Intrinsic Motivation (The “Line Goes Up”): This is the drive that comes from within. It can be the satisfaction of seeing fitness numbers (FTP, power PBs) improve, the desire for better health, or the pure enjoyment of the activity. While powerful, the podcast notes that even this can be fragile. When Rory switches to his gravel bike without a power meter, he struggles, admitting, “I don’t see numbers going up at the end of the ride. That’s very much a part of my problem.”
The Crisis of Identity: A profound point raised is how deeply cycling can be tied to self-identity. The question “Without the bicycle, who am I?” is a genuine source of anxiety for many athletes during off-seasons or motivational lows. The sport is often the primary thing done for oneself, outside of work and family obligations. The hosts suggest that these moments are an opportunity to reconnect with other aspects of life and identity, reminding us that being a “cyclist” is something you do, not the entirety of who you are.
A recurring theme is the critical distinction between outcome-based goals and process-based goals. The former is fragile and often outside your control, while the latter is robust and empowering.
Outcome Goals (The Ego’s Game): These are results-focused: “I want a top-3 finish,” “I want to beat my time from last year,” “I want a 350-watt FTP.” The problem is that these outcomes are subject to countless external variables: the competition, weather, mechanical luck, etc. Chasing them exclusively can lead to a sense of failure even when your performance was excellent.
Process Goals (The Athlete’s Craft): These focus on the controllable actions and decisions that lead to a good performance. The podcast provides several examples:
“Race to your values”: What defines a successful day for you?
Execution Checklist: Did I nail my nutrition? Did I execute my warm-up? Was I in the right position at the critical moment? Did I take a smart chance when it appeared?
Pacing Strategy: Instead of fixating on a specific wattage for a time trial, the goal becomes starting sustainably and adjusting based on feel—a process of self-regulation.
The key takeaway is that by focusing on the process, you can have a successful race and be satisfied with your performance, regardless of the final result. You create your own metrics for success.
The hosts agree that consistency is the foundation of all fitness, but they go deeper to explore what enables consistency. It isn’t about willpower; it’s about building systems.
Lowering Activation Energy: The most significant barrier to any workout is simply starting it. The advice is to make it so easy to start that you’d feel foolish not to.
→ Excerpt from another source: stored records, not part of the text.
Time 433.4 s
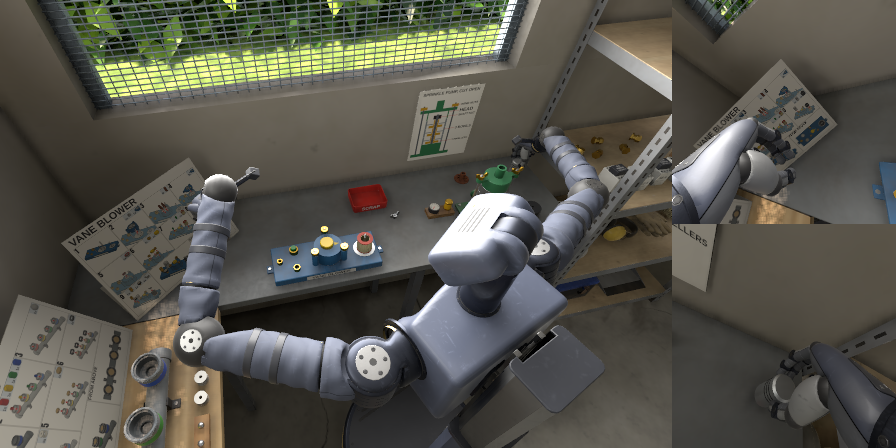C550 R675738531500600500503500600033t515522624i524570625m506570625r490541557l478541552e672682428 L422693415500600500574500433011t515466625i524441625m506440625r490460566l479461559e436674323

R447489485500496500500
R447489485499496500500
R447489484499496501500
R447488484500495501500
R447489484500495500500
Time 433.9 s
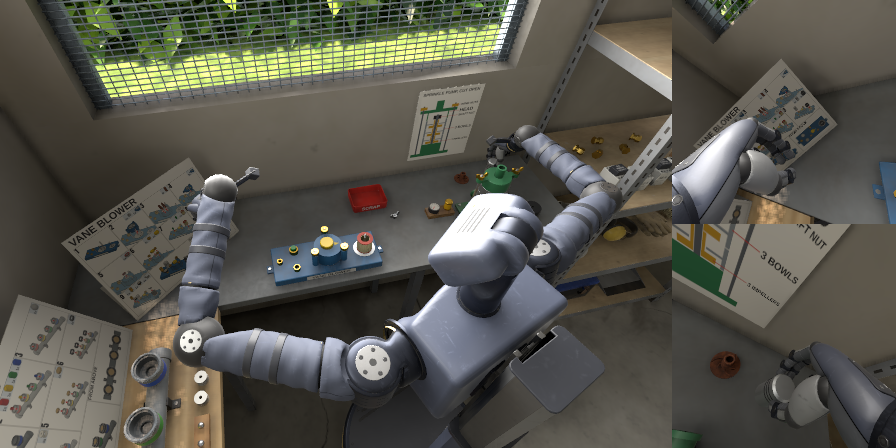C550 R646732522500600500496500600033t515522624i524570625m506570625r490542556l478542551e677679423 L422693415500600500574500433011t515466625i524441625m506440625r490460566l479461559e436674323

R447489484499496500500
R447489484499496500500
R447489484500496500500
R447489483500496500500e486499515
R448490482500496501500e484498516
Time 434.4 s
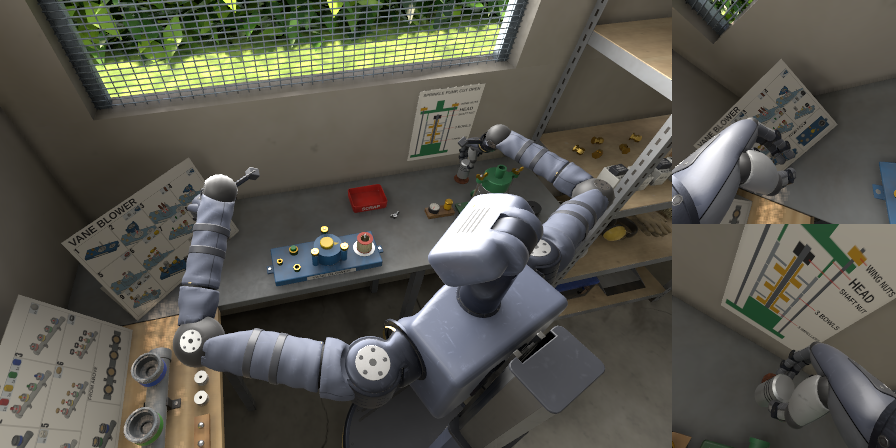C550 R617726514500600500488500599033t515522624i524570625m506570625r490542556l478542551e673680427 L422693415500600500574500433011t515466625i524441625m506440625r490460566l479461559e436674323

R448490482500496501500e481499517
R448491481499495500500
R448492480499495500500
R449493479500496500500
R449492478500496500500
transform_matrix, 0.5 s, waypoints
This includes:
Laying out your kit the night before.
Preparing your food and bottles.
Setting your alarm to go to bed on time, not just to wake up.
The anecdote of both Rory and his partner knowing that if one turned off the alarm, the other wouldn’t go, illustrates the power of this shared, pre-committed momentum.
Accountability: Humans are social creatures who are powerfully motivated by not letting others down. This can be leveraged through:
Coaching: The most formal version, where an athlete is accountable to their coach. Rory’s own email inquiry stated, “I feel I need someone to give me direction and hold my feet to the fire.”
Peer Groups: Having friends who expect you at the group ride.
Organizing: If you organize the ride, you have to show up.
Flexibility: True consistency over the long term requires adaptability. Life happens—family, work, illness. A rigid plan is a brittle plan. A flexible plan allows you to move workouts, take extra rest, and prioritize life without feeling like you’ve “failed.” The stress of trying to adhere to an impossible training schedule is often more detrimental than the missed workout itself.